The plan made sense. But instead of following it, the new coalition soon joined the governments of other Western European countries in condemning Israeli actions in Gaza. Eventually, Wilders decided he’d had enough. On June 3, as noted, he brought down the government, explaining: “I signed up for the strictest asylum policy, not for the downfall of the Netherlands.” The next day – and this, mind you, in a nation where the legislators tend to be colorless technocrats who are disinclined to engage in displays of eloquence – he unleashed on the House of Representatives an impromptu speech of rare power. It was provoked by Labor Party chief and EU macher Frans Timmermans, who, as reported by the RAIR Foundation, stood up in the House to accuse Israel of “war crimes,” “ethnic cleansing,” and “genocidal violence” – and, in addition, to charge Wilders, in the words of the Jewish News Syndicate, with “cozying up to the ‘far right’ Israeli government.” To which Wilders retorted, in part, as follows:

I’m proud as a peacock that I support Israel. I’m proud of that. It’s not a disgrace. You’re a disgrace, making well-nigh anti-Semitic statements about a country that’s fighting for its existence.

Because that’s what it’s doing. Israel is fighting an existential battle….

And now I’m telling you, Mr. Timmermans, via you, Mr. Chairman: Israel is fighting our battle…If Jerusalem falls, then Athens, Paris, and Amsterdam are next.

They are fighting our battle. And if our mothers, in the West, can sleep peacefully, it is because the mothers of Israeli soldiers are awake, wondering whether their children will come out of the battle alive.

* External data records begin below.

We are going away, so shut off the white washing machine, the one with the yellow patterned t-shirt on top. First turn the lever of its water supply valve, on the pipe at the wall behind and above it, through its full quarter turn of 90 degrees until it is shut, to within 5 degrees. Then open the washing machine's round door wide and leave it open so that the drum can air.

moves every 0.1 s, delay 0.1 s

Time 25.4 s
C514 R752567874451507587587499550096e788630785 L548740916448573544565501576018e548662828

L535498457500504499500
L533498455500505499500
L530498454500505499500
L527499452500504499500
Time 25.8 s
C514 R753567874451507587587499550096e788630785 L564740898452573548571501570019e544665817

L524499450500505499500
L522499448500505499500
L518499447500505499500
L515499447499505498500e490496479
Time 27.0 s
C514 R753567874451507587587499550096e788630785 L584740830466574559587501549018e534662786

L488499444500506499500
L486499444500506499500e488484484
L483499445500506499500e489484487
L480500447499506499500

And that was just part of it. Again, Dutch politicians don’t often talk this way. Yes, the Dutch are famously good at speaking their minds, even if it means being exceedingly blunt and offensive. But rarely if ever do they do it with the flair and fire and fury, and the tough, bold, uncompromising spirit, that Wilders displayed at that lectern. After all, compromise, not courage, is the time-honored watchword for Dutch politicians – and, for that matter, for Dutch businessmen and other Dutchmen engaged in give-or-take with one another. Compromise! But on his convictions about Islam and on his devotion to Israel – and, above all, on the paramount question of human liberty – Wilders has stubbornly refused, year in and year out, to yield an inch. To be sure, when he agreed to be part of the coalition government a year and a half ago, he made what you might characterize as a sort of compromise, accepting the promises of his coalition partners. But when it became clear that they had betrayed him and were not about to change their tune, he brought down (to shift metaphors) the whole house of cards.

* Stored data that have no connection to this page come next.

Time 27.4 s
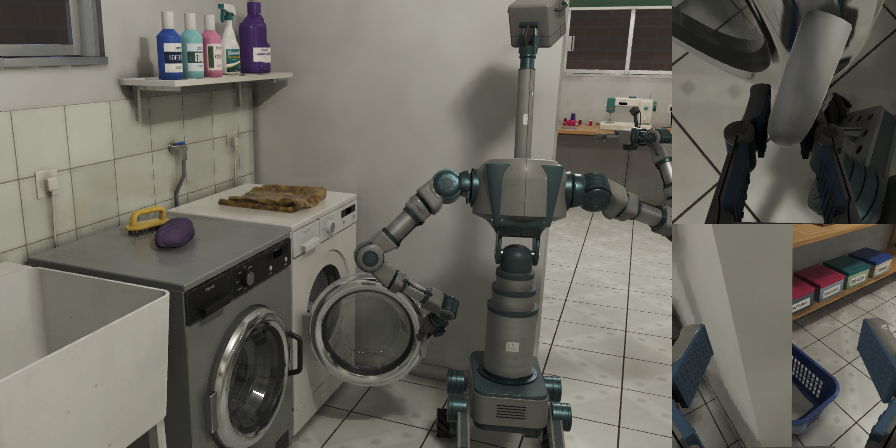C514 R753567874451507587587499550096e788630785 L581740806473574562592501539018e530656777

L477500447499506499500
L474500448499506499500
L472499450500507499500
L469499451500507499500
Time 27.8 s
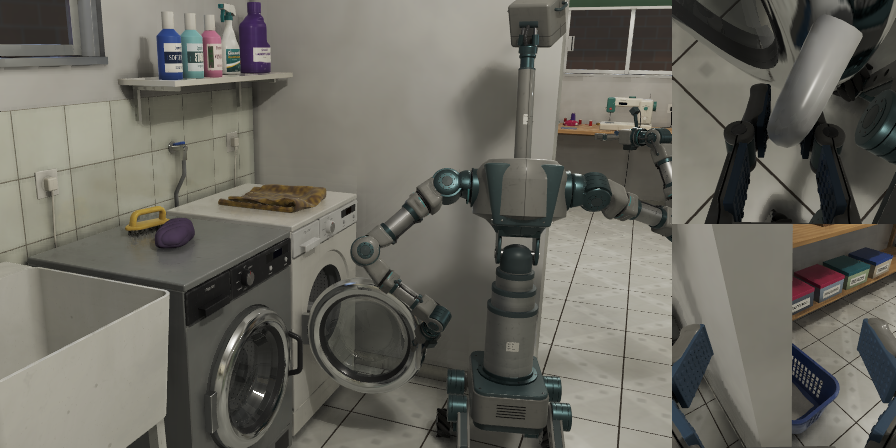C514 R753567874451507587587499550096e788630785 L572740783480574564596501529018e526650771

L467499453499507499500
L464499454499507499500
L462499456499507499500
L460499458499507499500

Now what? In the 2023 election, Wilders more than earned the right to be named prime minister. He deserves that prize now. No one else can or will do what needs to be done to save the Netherlands. If the powers that be persist in withholding that post from him – and that includes the cowardly constitutional monarch, King Willem-Alexander, whose haughty disdain for Wilders (his inferior, but his better) has been public knowledge since long before he assumed the throne – then it will be a bad joke to speak of the Netherlands as a democracy.